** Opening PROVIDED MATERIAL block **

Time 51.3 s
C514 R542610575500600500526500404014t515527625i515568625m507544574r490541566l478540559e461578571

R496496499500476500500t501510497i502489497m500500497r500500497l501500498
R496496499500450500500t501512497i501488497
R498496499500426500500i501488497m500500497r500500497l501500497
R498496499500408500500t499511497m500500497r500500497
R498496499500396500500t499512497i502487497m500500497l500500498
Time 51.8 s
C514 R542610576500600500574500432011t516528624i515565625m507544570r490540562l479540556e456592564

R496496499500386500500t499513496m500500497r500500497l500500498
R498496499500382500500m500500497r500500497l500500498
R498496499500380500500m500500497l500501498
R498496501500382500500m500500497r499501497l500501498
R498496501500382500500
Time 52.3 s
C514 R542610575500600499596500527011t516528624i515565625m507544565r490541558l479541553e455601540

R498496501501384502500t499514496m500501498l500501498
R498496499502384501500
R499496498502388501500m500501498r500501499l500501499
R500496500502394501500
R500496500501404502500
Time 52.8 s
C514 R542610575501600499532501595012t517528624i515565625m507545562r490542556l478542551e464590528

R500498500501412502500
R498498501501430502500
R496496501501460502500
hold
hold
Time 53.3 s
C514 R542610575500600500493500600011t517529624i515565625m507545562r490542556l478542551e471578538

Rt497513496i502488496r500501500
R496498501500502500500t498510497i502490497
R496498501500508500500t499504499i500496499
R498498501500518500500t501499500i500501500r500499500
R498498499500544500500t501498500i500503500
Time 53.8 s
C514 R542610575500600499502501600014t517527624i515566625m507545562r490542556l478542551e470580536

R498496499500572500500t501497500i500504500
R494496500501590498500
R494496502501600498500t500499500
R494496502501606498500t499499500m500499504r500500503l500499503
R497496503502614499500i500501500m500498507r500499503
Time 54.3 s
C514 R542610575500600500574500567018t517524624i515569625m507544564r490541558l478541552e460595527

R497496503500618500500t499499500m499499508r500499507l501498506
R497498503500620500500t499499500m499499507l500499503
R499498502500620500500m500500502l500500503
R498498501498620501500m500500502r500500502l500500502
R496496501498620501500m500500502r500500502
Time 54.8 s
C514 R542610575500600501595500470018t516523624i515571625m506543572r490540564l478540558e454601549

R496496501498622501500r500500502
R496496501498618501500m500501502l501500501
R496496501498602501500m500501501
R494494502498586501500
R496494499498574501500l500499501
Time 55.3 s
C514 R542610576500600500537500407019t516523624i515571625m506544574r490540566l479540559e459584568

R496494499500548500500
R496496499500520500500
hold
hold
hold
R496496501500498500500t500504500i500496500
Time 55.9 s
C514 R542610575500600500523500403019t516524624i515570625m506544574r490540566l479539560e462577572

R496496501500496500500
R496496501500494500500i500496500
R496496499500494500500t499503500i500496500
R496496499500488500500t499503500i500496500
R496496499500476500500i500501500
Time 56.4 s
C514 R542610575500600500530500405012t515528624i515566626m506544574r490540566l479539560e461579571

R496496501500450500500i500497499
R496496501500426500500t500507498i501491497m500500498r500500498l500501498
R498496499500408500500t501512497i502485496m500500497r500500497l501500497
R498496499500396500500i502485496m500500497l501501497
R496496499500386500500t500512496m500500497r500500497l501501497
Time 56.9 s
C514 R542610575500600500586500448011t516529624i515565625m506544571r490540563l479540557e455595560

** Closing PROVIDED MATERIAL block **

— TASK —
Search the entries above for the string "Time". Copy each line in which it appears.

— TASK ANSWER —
Time 51.3 s
Time 51.8 s
Time 52.3 s
Time 52.8 s
Time 53.3 s
Time 53.8 s
Time 54.3 s
Time 54.8 s
Time 55.3 s
Time 55.9 s
Time 56.4 s
Time 56.9 s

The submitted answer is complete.